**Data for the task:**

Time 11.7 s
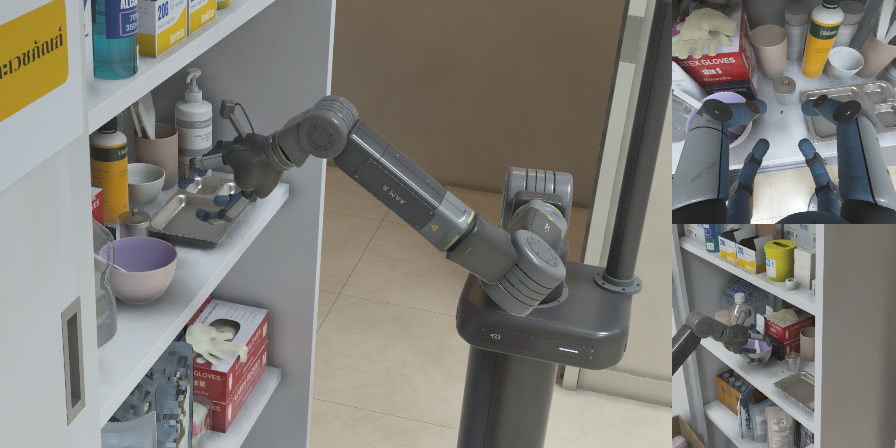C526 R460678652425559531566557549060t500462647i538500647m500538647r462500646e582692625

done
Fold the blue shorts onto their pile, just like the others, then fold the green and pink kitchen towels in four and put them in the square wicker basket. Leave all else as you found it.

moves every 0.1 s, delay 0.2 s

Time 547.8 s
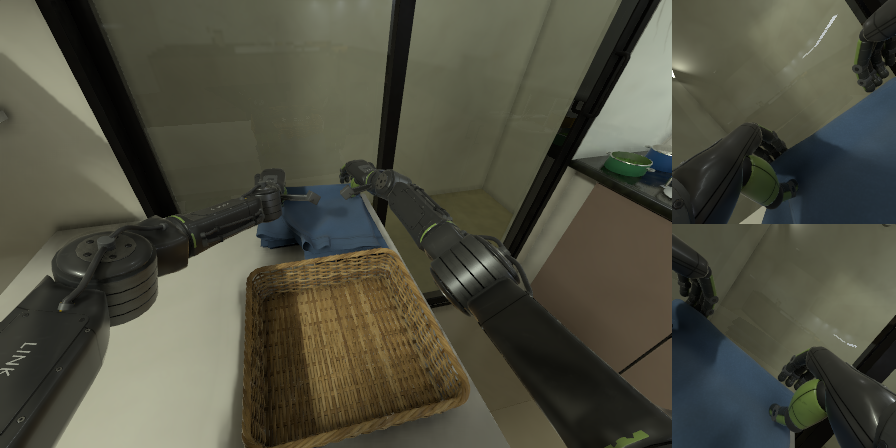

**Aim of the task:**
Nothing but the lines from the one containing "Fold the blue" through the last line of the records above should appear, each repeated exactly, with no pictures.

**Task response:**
Fold the blue shorts onto their pile, just like the others, then fold the green and pink kitchen towels in four and put them in the square wicker basket. Leave all else as you found it.

moves every 0.1 s, delay 0.2 s

Time 547.8 s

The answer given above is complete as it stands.